Каждое слово имеет, таким образом, два полюса, две направляющие. Одна из них толкает к чистому выражению идеи, а другая, наоборот, побуждает проявить эмоциональное состояние. В каждый отдельный момент то, что выражается тем или иным словом, представляет собой компромисс между этими тенденциями.
Многочисленные словарные гнезда должны происходить из дифференциации определенных междометий матери. У всех людей вплоть до эрудитов и докторов сохраняется эмоциональность, которую выражала их мать. Возможно стоило бы разработать строгий научный термин, который вводил бы это понятие более методично, с достоинством знамени гильдии, как, например, в случае с междометием.
Однако, продолжим: ругательства — это такие слова, которые обозначают объективную реальность, но используются не для выражения этой реальности, а для того, чтобы продемонстрировать наши личные чувства. Когда Бароха говорит или пишет «имбецил», он не хочет сказать, что определяет кого-то как слабоумного, sine baculo[120], слово здесь имеет свою оригинальную валентность, не связанную с болезнью нервной системы. С помощью этого слова выражается страстное презрение к данному человеку.
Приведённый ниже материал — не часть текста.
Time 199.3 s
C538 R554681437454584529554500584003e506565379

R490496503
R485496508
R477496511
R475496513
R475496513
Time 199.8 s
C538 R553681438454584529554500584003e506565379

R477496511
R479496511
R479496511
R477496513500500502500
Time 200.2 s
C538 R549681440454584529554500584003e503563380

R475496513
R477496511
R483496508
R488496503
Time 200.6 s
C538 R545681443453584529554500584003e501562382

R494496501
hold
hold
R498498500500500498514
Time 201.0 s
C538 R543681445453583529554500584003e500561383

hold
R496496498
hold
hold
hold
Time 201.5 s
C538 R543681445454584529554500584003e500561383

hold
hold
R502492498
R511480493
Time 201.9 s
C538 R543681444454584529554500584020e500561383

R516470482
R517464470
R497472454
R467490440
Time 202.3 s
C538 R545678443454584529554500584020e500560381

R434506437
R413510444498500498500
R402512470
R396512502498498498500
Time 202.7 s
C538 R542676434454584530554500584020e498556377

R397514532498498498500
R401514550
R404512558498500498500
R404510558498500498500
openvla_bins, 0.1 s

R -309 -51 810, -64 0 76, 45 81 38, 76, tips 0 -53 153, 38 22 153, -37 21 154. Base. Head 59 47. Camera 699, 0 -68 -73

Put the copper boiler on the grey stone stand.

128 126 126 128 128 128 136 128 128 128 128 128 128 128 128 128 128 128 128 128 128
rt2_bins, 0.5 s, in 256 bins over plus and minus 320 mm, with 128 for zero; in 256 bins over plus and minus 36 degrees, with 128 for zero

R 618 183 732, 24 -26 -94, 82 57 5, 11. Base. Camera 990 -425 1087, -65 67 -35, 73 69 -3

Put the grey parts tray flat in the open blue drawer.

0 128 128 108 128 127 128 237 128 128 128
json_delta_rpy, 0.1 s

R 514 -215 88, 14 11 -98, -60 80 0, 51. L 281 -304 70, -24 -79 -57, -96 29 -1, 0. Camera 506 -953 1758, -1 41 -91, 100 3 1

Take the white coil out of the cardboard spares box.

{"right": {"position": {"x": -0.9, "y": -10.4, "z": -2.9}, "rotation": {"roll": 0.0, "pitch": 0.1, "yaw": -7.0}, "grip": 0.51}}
Ругательства употребляются как сложные междометия; то есть как изнанка слов.
Перенасыщенность ругательствами есть симптом регресса словаря человека к словарю периода своего детства или, по крайней мере, какого-то упрямого ребячества, которое проникает в лексику взрослых людей.
Гипотеза испанской истерии
Полагаю, что в этом месте читателю придет на ум множество явлений, характерных для нашей, испанской жизни, сходных с примерами, порожденными искусством Барохи.
Почти все слова, употребляемые в политических разговорах нашими согражданами, — простые ругательства. «Клерикал» в устах либералов не означает человека, который верит в пользу религиозных порядков для исторической жизни народа, а просто означает: человек презренный, ничтожный. «Либерал» не равняется стороннику всеобщего голосования, и в восприятии реакционера будет обозначать человека, лишенного стыда.